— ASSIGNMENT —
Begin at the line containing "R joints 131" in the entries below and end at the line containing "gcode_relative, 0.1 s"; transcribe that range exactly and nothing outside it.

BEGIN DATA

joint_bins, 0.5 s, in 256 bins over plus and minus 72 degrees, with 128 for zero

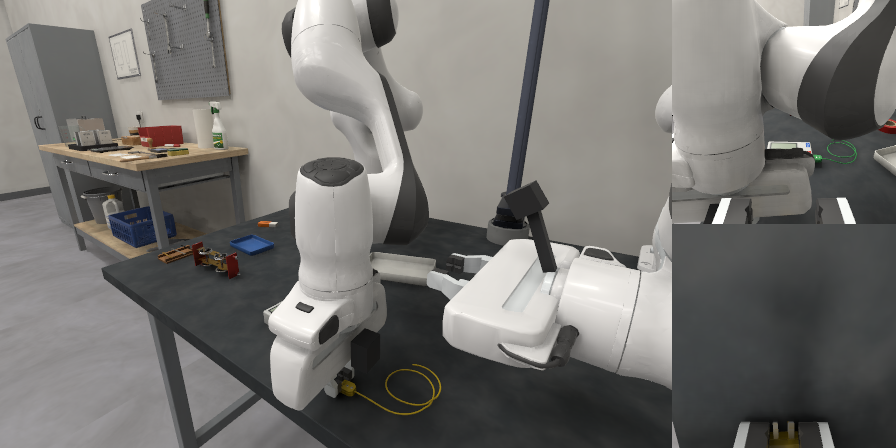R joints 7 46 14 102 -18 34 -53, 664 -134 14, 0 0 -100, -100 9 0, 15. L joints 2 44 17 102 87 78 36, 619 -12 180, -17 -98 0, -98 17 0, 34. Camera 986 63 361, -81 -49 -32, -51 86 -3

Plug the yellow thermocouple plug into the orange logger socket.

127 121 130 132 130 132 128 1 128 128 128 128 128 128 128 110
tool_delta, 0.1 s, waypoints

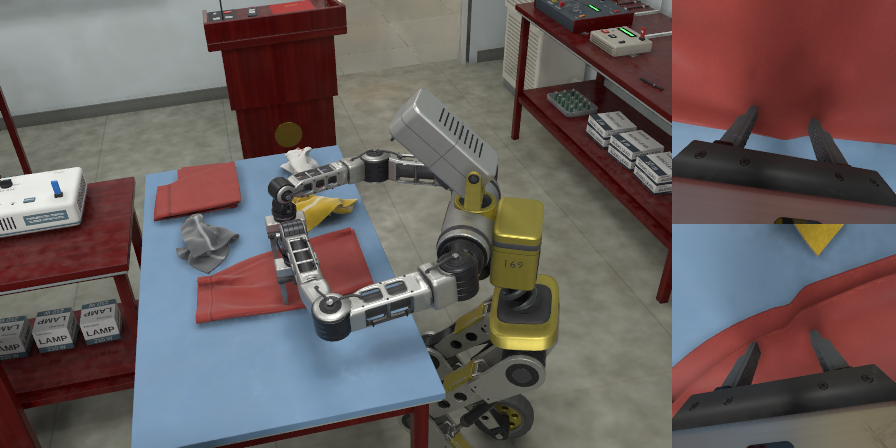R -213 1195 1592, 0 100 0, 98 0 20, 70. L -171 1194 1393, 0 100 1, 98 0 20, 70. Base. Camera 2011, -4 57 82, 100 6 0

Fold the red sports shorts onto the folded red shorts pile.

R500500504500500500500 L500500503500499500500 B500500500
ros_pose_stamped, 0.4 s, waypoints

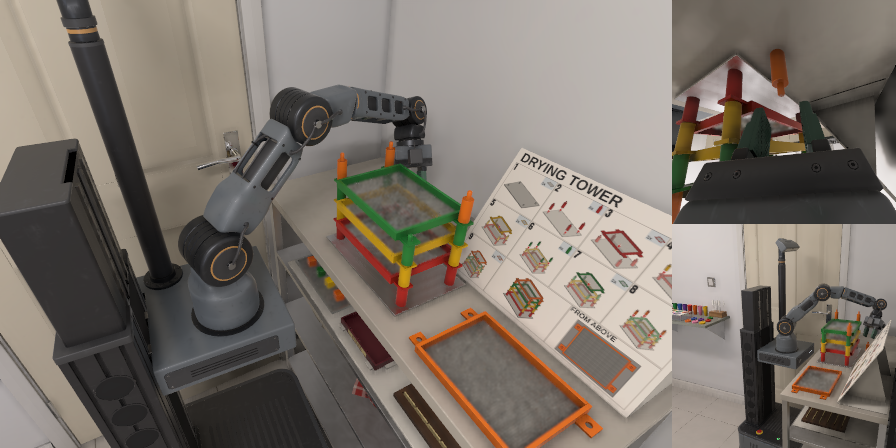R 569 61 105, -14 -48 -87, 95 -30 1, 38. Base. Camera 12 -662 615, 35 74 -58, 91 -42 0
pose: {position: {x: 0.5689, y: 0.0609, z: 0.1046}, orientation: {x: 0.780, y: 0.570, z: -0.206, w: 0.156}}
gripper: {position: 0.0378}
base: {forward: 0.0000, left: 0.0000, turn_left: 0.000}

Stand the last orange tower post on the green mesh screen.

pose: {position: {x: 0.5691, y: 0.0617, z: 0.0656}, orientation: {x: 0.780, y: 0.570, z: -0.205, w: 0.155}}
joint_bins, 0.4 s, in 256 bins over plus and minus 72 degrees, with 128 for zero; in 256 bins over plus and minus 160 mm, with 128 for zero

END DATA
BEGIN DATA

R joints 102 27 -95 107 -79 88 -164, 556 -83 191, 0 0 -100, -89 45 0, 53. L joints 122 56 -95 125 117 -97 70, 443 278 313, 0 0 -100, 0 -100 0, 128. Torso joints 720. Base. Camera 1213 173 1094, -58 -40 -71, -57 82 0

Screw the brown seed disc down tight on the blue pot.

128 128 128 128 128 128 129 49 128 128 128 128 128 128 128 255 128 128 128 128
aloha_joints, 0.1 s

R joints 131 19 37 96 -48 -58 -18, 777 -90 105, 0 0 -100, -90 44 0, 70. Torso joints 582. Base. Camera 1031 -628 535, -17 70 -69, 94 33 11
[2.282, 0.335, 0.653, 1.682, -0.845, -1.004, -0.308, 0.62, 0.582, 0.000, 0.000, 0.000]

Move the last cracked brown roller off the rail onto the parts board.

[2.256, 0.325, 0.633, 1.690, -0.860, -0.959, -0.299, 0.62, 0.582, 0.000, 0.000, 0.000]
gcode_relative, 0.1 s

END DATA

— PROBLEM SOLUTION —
R joints 131 19 37 96 -48 -58 -18, 777 -90 105, 0 0 -100, -90 44 0, 70. Torso joints 582. Base. Camera 1031 -628 535, -17 70 -69, 94 33 11
[2.282, 0.335, 0.653, 1.682, -0.845, -1.004, -0.308, 0.62, 0.582, 0.000, 0.000, 0.000]

Move the last cracked brown roller off the rail onto the parts board.

[2.256, 0.325, 0.633, 1.690, -0.860, -0.959, -0.299, 0.62, 0.582, 0.000, 0.000, 0.000]
gcode_relative, 0.1 s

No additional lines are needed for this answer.